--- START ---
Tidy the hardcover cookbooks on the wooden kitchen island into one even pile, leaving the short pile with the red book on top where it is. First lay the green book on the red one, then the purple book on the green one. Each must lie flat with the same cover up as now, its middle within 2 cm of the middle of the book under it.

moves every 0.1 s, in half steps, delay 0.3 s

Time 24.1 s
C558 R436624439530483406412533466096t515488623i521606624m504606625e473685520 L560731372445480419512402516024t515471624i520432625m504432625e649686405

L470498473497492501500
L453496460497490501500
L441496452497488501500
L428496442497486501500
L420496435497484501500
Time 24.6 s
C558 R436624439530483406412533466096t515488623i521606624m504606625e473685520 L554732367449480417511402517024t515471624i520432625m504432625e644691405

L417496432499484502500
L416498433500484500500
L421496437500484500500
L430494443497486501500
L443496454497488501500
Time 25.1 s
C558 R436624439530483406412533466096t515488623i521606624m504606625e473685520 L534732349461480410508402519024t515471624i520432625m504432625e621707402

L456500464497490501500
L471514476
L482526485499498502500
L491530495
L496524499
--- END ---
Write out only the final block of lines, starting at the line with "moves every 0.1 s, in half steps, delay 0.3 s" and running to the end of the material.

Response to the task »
moves every 0.1 s, in half steps, delay 0.3 s

Time 24.1 s
C558 R436624439530483406412533466096t515488623i521606624m504606625e473685520 L560731372445480419512402516024t515471624i520432625m504432625e649686405

L470498473497492501500
L453496460497490501500
L441496452497488501500
L428496442497486501500
L420496435497484501500
Time 24.6 s
C558 R436624439530483406412533466096t515488623i521606624m504606625e473685520 L554732367449480417511402517024t515471624i520432625m504432625e644691405

L417496432499484502500
L416498433500484500500
L421496437500484500500
L430494443497486501500
L443496454497488501500
Time 25.1 s
C558 R436624439530483406412533466096t515488623i521606624m504606625e473685520 L534732349461480410508402519024t515471624i520432625m504432625e621707402

L456500464497490501500
L471514476
L482526485499498502500
L491530495
L496524499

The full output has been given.